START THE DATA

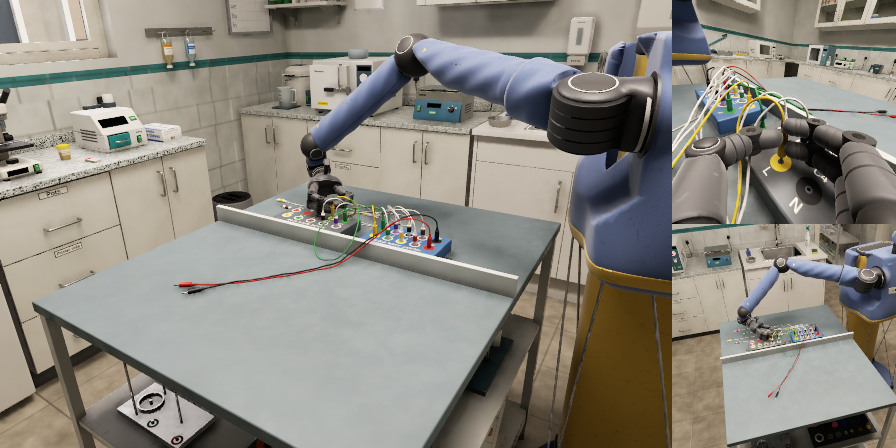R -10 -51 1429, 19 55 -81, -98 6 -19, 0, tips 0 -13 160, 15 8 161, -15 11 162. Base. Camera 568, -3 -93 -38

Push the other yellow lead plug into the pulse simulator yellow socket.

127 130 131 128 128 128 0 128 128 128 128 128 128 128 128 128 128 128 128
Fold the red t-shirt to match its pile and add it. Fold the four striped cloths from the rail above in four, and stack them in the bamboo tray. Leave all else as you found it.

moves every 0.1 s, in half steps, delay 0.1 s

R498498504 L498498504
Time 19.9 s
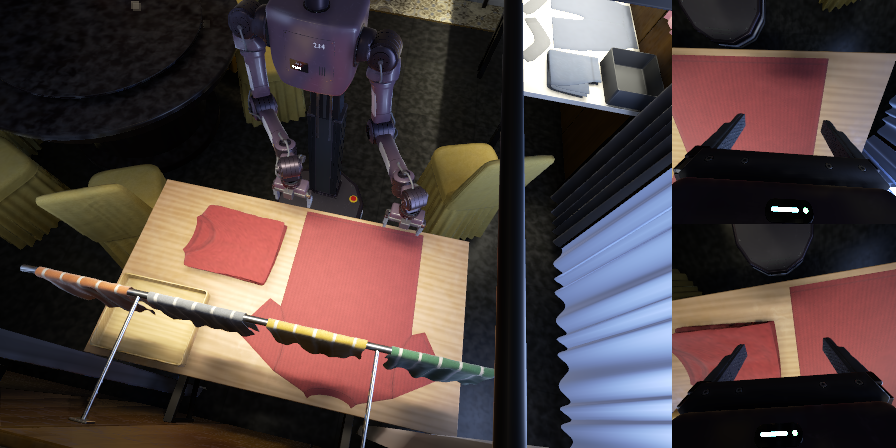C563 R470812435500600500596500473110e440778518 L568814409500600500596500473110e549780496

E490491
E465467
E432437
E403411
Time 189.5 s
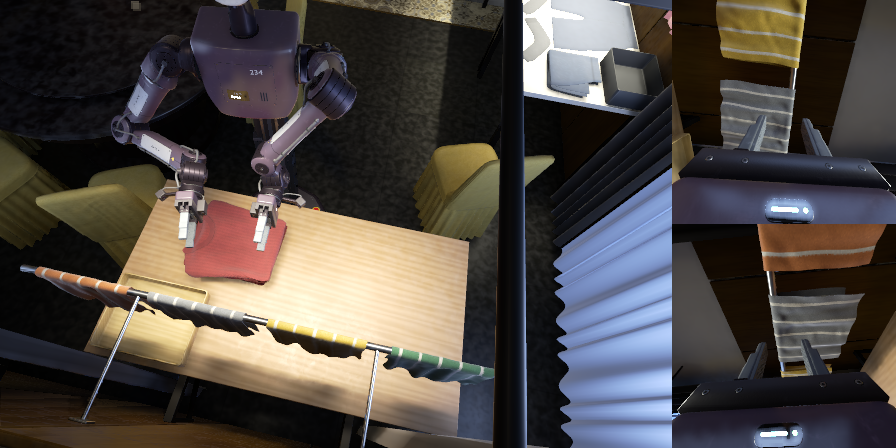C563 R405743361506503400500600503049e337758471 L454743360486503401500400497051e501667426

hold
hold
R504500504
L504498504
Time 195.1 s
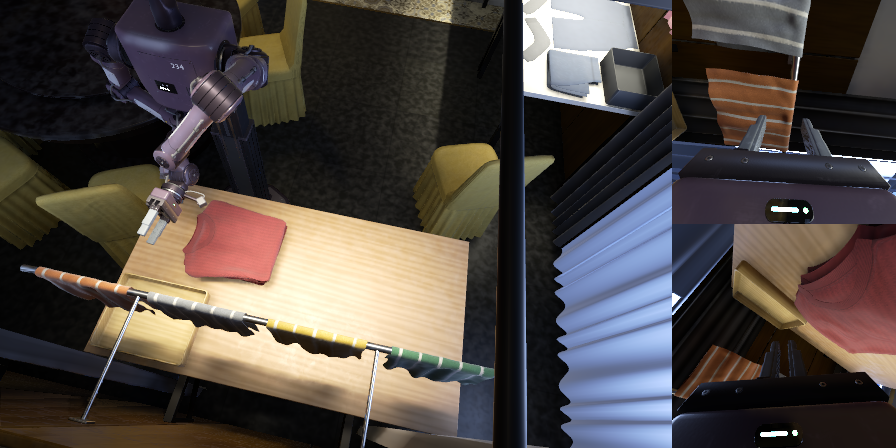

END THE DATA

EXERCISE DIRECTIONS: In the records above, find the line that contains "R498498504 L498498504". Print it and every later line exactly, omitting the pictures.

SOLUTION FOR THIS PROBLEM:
R498498504 L498498504
Time 19.9 s
C563 R470812435500600500596500473110e440778518 L568814409500600500596500473110e549780496

E490491
E465467
E432437
E403411
Time 189.5 s
C563 R405743361506503400500600503049e337758471 L454743360486503401500400497051e501667426

hold
hold
R504500504
L504498504
Time 195.1 s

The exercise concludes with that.